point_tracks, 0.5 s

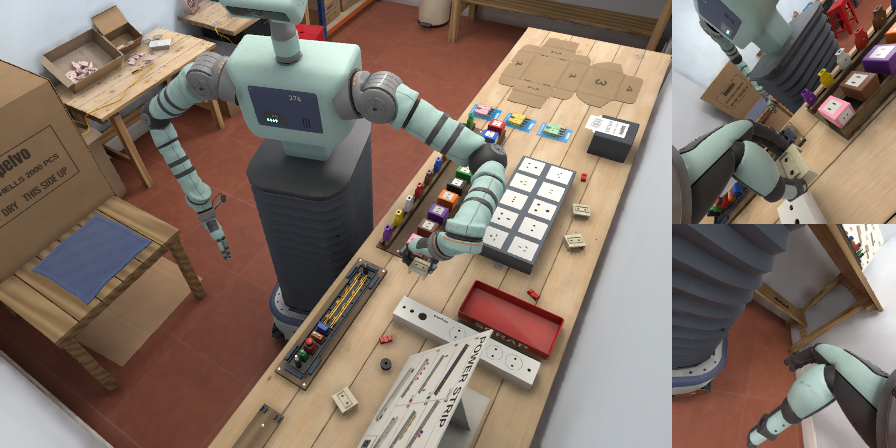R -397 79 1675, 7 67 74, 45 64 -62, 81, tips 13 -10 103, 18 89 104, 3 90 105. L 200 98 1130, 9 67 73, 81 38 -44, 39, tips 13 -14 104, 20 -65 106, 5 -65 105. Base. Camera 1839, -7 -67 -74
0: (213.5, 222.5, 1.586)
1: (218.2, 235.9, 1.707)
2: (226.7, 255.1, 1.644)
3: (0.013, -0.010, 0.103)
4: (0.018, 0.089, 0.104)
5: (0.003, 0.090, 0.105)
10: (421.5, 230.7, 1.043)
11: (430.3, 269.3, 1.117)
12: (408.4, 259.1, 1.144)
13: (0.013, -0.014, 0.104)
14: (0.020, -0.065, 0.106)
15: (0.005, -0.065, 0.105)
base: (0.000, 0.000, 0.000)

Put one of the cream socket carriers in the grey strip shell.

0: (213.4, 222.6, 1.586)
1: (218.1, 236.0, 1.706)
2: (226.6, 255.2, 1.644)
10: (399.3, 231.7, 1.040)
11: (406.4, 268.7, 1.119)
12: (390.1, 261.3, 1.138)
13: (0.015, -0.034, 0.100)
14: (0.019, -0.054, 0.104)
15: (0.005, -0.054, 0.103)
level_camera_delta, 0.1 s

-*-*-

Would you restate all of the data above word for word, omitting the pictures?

point_tracks, 0.5 s

R -397 79 1675, 7 67 74, 45 64 -62, 81, tips 13 -10 103, 18 89 104, 3 90 105. L 200 98 1130, 9 67 73, 81 38 -44, 39, tips 13 -14 104, 20 -65 106, 5 -65 105. Base. Camera 1839, -7 -67 -74
0: (213.5, 222.5, 1.586)
1: (218.2, 235.9, 1.707)
2: (226.7, 255.1, 1.644)
3: (0.013, -0.010, 0.103)
4: (0.018, 0.089, 0.104)
5: (0.003, 0.090, 0.105)
10: (421.5, 230.7, 1.043)
11: (430.3, 269.3, 1.117)
12: (408.4, 259.1, 1.144)
13: (0.013, -0.014, 0.104)
14: (0.020, -0.065, 0.106)
15: (0.005, -0.065, 0.105)
base: (0.000, 0.000, 0.000)

Put one of the cream socket carriers in the grey strip shell.

0: (213.4, 222.6, 1.586)
1: (218.1, 236.0, 1.706)
2: (226.6, 255.2, 1.644)
10: (399.3, 231.7, 1.040)
11: (406.4, 268.7, 1.119)
12: (390.1, 261.3, 1.138)
13: (0.015, -0.034, 0.100)
14: (0.019, -0.054, 0.104)
15: (0.005, -0.054, 0.103)
level_camera_delta, 0.1 s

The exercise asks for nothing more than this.